Two cement factories — the Durkee plant and one in Tehachapi, Calif., that’s owned by Lehigh Hanson Inc. of Irving, Texas — use limestone that contains unusually high concentrations of mercury, according to EPA.
Fulton sent copies of the letter offering to extend the compliance deadline to both Ash Grove and Lehigh Hanson.
In that letter he mentions that Ash Grove has already installed equipment that removes most of the mercury before it’s released from the Durkee factory’s smokestack.
Ash Grove has voluntarily spent about $20 million over the past two years to install that equipment.
The company started testing the equipment on July 14, and Lesslie said results suggest that mercury emissions can be cut by about 90 percent.
The Durkee plant has in the past released more than 2,000 pounds of mercury per year, making it the second-largest emitter of airborne mercury in the nation, according to EPA.
In the letter to Ash Grove and Lehigh Hanson, Fulton wrote that if the companies will commit to substantially reducing their mercury emissions — a step Ash Grove has already taken — “the Agency would be willing to explore how we might provide these kilns a compliance schedule that extends beyond the three to four years specified in the rule, and seek to lay out those commitments in an enforceable agreement.”
The letter does not say how long the extension might be.
Regardless, the extension could be vital to Ash Grove, Lesslie said, because the rule EPA announced Monday will require all cement factories to slash mercury emissions by about 98 percent.
“We will do everything possible in the next three years to meet that standard, but getting to 98 percent is pretty tough,” he said.

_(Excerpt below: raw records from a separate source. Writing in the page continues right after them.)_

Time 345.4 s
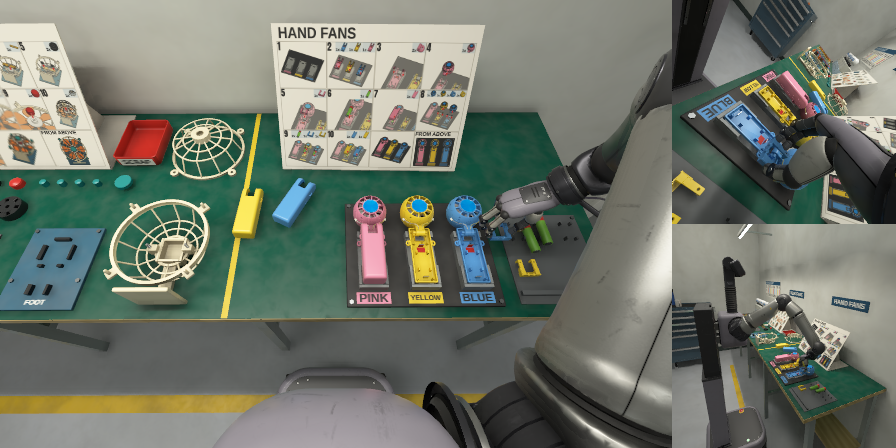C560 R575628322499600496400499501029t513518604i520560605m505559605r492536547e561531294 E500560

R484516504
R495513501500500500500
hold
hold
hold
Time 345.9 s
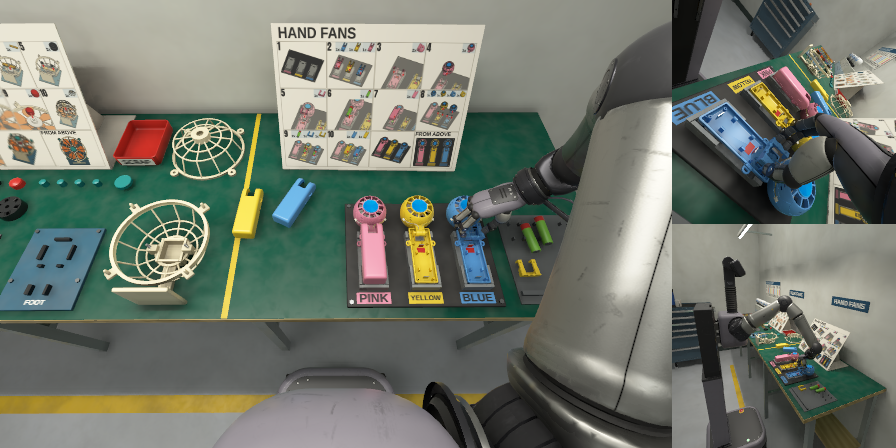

Lesslie said Ash Grove officials don’t yet know whether the Durkee plant can meet the 98-percent standard using only the equipment that’s in place now. The company started testing the technology on July 14, and so far a 90-percent reduction in mercury emissions seems feasible, he said. The Durkee plant has in the past released more than 2,000 pounds of mercury per year.

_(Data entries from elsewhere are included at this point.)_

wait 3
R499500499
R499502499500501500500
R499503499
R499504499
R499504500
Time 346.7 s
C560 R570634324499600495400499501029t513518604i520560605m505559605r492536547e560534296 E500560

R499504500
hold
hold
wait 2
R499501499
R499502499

According to the EPA rule, Ash Grove could further reduce mercury emissions by installing “dust-shuttling” equipment. Lesslie said dust-shuttling would cost about $2 million, and that Ash Grove would have to get permits to install the equipment. He said he doesn’t know how much mercury the process would remove at the Durkee plant.

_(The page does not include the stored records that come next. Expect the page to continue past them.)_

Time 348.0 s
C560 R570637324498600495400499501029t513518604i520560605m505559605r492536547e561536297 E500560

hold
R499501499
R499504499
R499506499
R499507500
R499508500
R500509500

Airborne mercury can accumulate in water and in fish tissue. The metal can cause a variety of health problems in people, including damage to the brain and other parts of the central nervous system.
Andrew Whelan, a spokesman for Congressman Greg Walden, the Republican who represents Eastern Oregon, said Monday morning that although Walden is disappointed that EPA didn’t include a subcategory for the Durkee plant due to its mercury-rich limestone, the congressman is optimistic that the agency will at least consider giving Ash Grove more time to comply with the new limits.
Whelan said Walden expects to field questions about the Ash Grove situation during his visit to Baker City this afternoon.
Robert Griggs of Baker City isn’t one of Ash Grove’s 116 employees, but he said his job as a truck driver with Gresham Transfer is among many that would likely be affected if Ash Grove ever closes its Durkee plant.
“If Ash Grove shuts down there is going to be a ripple effect through the economy. It will affect a lot more than those 116 employees who work at the plant,” Griggs said.
“We have eight trucks in Baker, and we haul almost exclusively for Ash Grove,” he said. “I don’t work for Ash Grove, but I work out there almost every day.”
Griggs predicts that the demise of the Durkee plant would also affect a wide variety of retail businesses.
“Each one of those places is going to have to lay somebody off if that plant closes,” Griggs said. “People don’t know how much more is going to be affected.”